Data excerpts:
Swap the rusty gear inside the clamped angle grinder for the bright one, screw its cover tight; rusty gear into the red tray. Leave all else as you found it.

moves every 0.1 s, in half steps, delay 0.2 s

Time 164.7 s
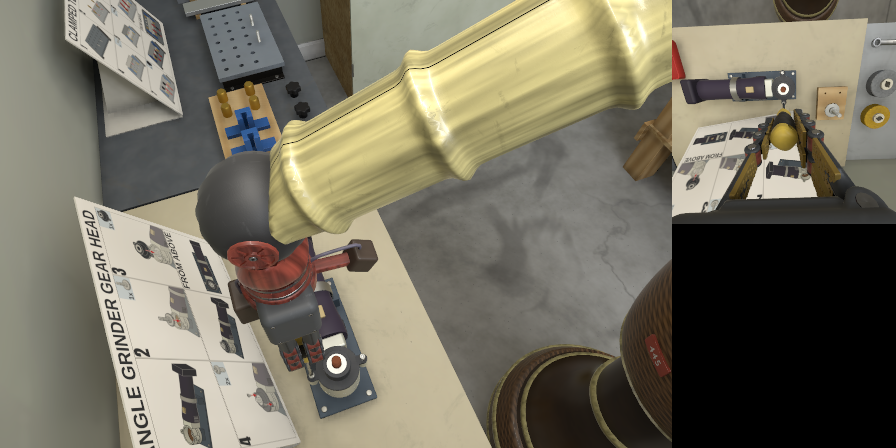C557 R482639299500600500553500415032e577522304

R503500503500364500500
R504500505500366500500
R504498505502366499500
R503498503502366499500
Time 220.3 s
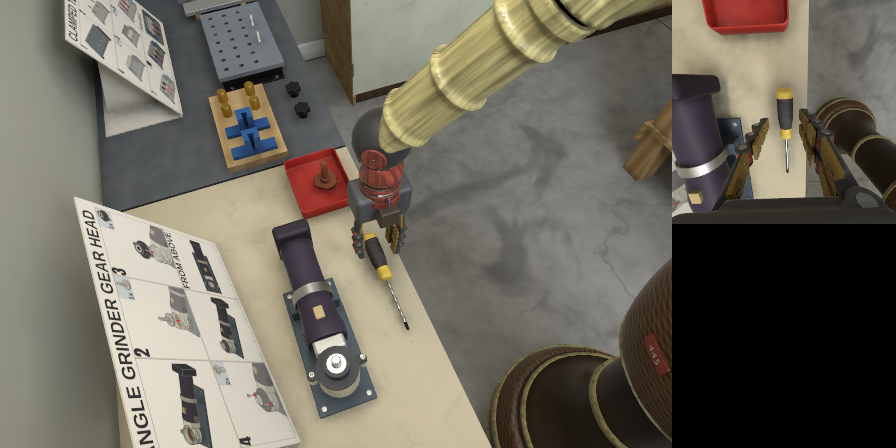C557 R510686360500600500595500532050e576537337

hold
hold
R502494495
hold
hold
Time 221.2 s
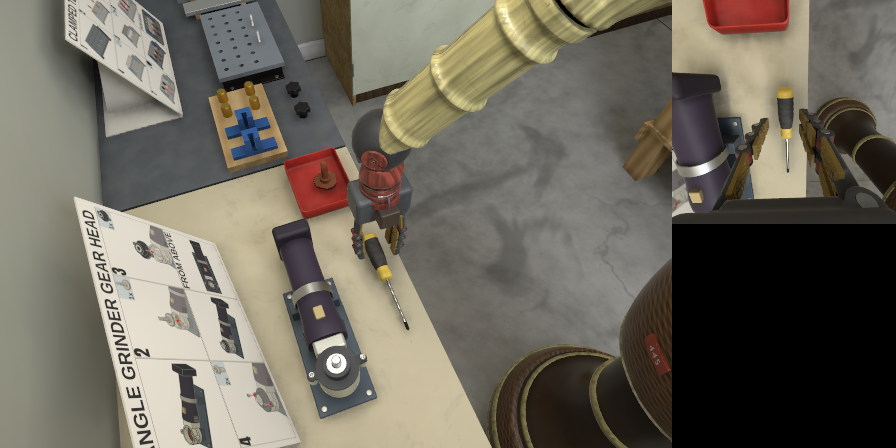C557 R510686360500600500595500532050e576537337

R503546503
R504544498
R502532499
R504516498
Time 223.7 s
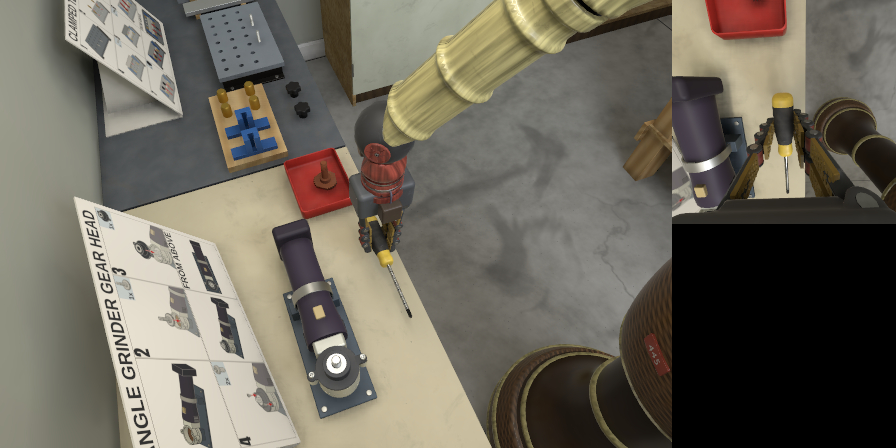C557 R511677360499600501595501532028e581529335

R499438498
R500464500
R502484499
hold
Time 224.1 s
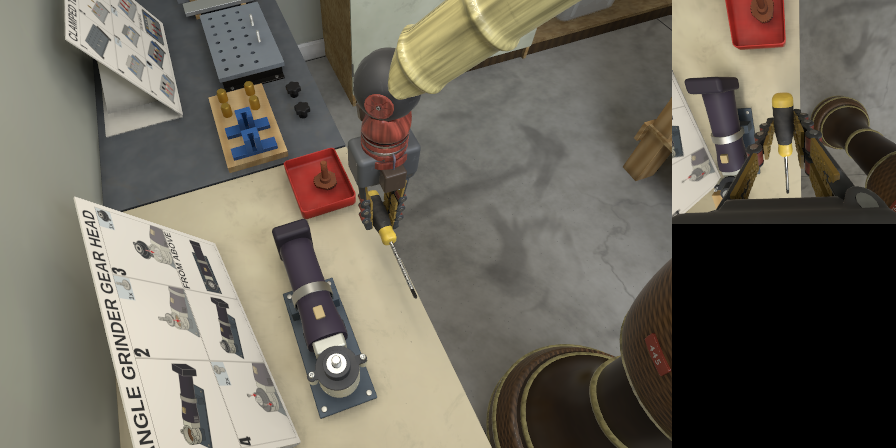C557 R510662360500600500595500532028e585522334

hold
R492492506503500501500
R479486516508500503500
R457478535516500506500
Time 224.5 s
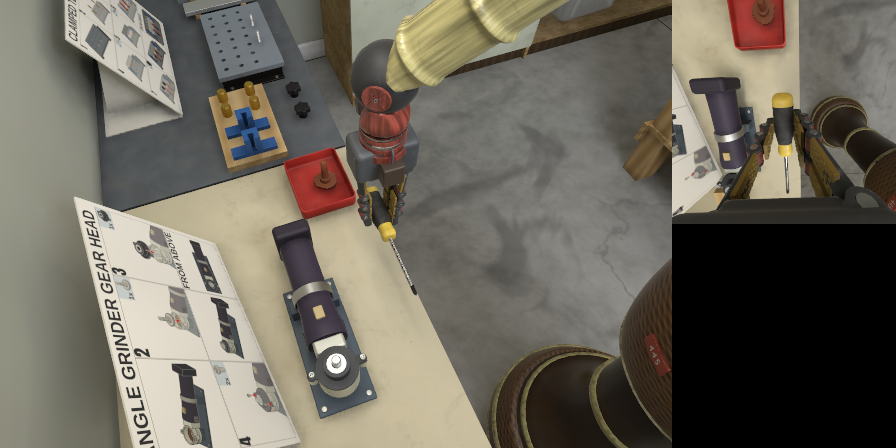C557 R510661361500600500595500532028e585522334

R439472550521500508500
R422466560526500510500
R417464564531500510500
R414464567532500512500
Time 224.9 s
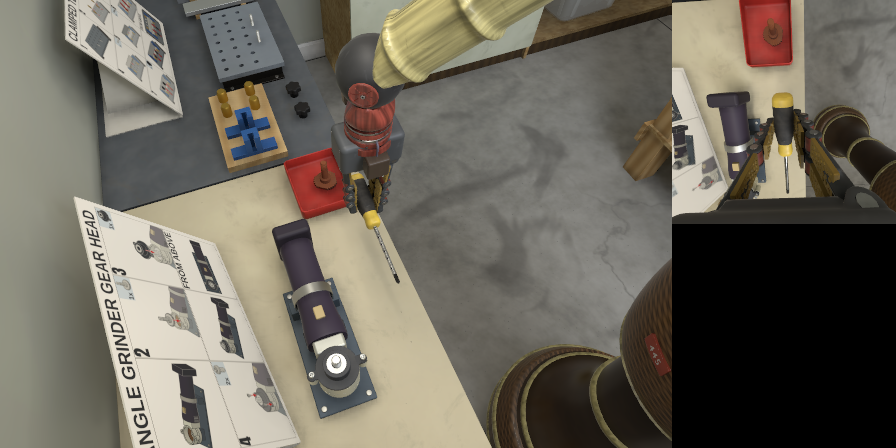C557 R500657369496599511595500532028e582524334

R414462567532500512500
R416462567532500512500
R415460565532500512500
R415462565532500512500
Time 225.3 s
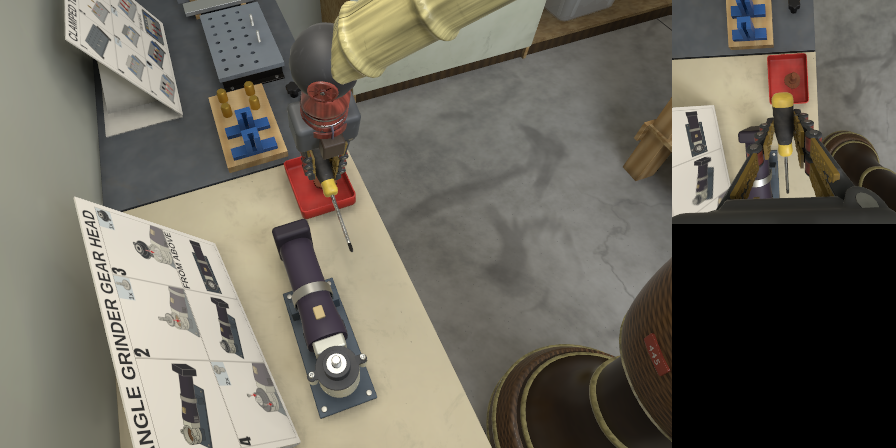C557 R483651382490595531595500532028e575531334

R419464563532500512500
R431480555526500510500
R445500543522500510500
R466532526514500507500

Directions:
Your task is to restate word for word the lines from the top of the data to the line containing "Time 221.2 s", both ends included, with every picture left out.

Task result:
Swap the rusty gear inside the clamped angle grinder for the bright one, screw its cover tight; rusty gear into the red tray. Leave all else as you found it.

moves every 0.1 s, in half steps, delay 0.2 s

Time 164.7 s
C557 R482639299500600500553500415032e577522304

R503500503500364500500
R504500505500366500500
R504498505502366499500
R503498503502366499500
Time 220.3 s
C557 R510686360500600500595500532050e576537337

hold
hold
R502494495
hold
hold
Time 221.2 s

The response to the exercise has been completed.